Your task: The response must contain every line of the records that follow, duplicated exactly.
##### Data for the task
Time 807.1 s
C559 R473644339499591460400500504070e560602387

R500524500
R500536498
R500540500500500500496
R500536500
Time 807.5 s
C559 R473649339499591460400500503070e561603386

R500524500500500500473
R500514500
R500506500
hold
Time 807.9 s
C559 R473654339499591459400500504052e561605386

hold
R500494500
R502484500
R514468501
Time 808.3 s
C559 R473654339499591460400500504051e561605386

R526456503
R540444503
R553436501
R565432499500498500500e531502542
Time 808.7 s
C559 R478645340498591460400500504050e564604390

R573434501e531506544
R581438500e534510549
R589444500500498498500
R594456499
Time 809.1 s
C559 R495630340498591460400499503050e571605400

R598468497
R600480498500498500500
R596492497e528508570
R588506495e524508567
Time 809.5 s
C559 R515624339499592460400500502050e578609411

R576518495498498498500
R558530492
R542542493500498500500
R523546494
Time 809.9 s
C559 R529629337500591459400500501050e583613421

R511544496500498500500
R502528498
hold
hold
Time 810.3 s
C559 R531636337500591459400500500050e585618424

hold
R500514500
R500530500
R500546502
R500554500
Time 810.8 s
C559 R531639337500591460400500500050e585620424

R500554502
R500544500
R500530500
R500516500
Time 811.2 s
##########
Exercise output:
Time 807.1 s
C559 R473644339499591460400500504070e560602387

R500524500
R500536498
R500540500500500500496
R500536500
Time 807.5 s
C559 R473649339499591460400500503070e561603386

R500524500500500500473
R500514500
R500506500
hold
Time 807.9 s
C559 R473654339499591459400500504052e561605386

hold
R500494500
R502484500
R514468501
Time 808.3 s
C559 R473654339499591460400500504051e561605386

R526456503
R540444503
R553436501
R565432499500498500500e531502542
Time 808.7 s
C559 R478645340498591460400500504050e564604390

R573434501e531506544
R581438500e534510549
R589444500500498498500
R594456499
Time 809.1 s
C559 R495630340498591460400499503050e571605400

R598468497
R600480498500498500500
R596492497e528508570
R588506495e524508567
Time 809.5 s
C559 R515624339499592460400500502050e578609411

R576518495498498498500
R558530492
R542542493500498500500
R523546494
Time 809.9 s
C559 R529629337500591459400500501050e583613421

R511544496500498500500
R502528498
hold
hold
Time 810.3 s
C559 R531636337500591459400500500050e585618424

hold
R500514500
R500530500
R500546502
R500554500
Time 810.8 s
C559 R531639337500591460400500500050e585620424

R500554502
R500544500
R500530500
R500516500
Time 811.2 s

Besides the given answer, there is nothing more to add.